Historiographer Erin Torkelson Weber, in her book The Beatles and the Historians, praised volume 1 of All These Years for its superior historical research methods compared with prior Beatle biographies: "Documentation is one of Tune Ins strengths: the work includes citations within the text and extensive endnotes, detailing the origin of hundreds of sources. ... Moral judgments are infrequent and balanced. Tune In demonstrates the objectivity essential to writing history."

==Future volumes==
The second and third volumes, Turn On and Drop Out, are expected to cover the periods from 1963 to 1966 and 1967 to 1969 respectively.

In 2013, Lewisohn estimated that the second volume would be published in 2020 and the third in 2028. In 2018, he tweeted that it was "way too early to say" when he would be able to publish Volume Two.
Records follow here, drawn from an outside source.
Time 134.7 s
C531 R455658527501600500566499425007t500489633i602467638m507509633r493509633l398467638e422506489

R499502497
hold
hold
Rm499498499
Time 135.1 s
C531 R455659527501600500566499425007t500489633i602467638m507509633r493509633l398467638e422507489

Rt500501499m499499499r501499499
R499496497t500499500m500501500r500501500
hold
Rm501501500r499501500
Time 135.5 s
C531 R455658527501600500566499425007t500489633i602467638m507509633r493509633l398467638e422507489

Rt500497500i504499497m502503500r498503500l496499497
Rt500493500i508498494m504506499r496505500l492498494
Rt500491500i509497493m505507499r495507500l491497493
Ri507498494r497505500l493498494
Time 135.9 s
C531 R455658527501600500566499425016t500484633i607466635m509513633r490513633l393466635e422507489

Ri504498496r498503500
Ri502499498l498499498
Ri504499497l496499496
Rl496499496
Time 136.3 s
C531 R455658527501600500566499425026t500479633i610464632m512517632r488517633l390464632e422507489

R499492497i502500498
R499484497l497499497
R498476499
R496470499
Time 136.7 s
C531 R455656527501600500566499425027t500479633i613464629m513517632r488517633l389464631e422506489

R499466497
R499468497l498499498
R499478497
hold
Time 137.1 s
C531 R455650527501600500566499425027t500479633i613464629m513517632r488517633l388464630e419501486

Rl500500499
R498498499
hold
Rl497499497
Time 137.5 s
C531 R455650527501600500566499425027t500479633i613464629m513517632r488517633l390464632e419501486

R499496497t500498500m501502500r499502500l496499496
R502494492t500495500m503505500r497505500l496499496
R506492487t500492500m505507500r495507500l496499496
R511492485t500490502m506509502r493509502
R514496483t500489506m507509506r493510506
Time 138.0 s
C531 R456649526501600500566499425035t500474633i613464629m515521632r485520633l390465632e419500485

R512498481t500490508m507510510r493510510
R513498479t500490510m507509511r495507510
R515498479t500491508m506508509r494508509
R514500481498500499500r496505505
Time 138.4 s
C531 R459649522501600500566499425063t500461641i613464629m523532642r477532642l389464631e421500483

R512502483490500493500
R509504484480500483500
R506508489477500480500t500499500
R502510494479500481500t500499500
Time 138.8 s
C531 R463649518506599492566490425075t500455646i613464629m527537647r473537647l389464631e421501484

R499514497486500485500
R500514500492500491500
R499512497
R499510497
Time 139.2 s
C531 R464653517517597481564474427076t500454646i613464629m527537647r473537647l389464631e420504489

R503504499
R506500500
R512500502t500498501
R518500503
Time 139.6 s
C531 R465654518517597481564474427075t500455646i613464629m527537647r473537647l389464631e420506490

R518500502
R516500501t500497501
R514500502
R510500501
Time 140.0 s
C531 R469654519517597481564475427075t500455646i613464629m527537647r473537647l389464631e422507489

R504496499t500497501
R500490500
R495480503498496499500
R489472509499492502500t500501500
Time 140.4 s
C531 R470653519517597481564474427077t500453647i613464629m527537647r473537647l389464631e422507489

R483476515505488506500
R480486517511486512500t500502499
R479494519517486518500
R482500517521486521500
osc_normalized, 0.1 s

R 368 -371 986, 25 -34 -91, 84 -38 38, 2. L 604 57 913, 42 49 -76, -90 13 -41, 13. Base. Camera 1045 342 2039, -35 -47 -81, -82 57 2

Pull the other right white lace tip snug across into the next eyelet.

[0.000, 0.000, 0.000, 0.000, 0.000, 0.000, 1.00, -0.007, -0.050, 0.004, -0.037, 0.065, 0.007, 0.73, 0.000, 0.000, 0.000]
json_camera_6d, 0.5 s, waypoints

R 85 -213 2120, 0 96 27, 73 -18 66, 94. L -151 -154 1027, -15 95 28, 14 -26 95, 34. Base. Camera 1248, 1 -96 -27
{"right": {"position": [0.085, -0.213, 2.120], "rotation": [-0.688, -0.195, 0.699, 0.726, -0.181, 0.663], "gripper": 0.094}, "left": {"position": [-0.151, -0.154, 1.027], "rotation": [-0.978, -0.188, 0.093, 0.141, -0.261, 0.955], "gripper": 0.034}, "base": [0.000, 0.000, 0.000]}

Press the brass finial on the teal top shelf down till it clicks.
In 2019, he toured England with a stage show, Hornsey Road, that covered the making of the album Abbey Road. The show was assembled to help fund his continued writing of Volume Two. In 2020, Lewisohn's website stated that Volume Two would not be published until 2023 at the earliest. After 2022, his website stated: "I don't know [when the second volume will be published]. When I do, it will be announced and you won't miss it."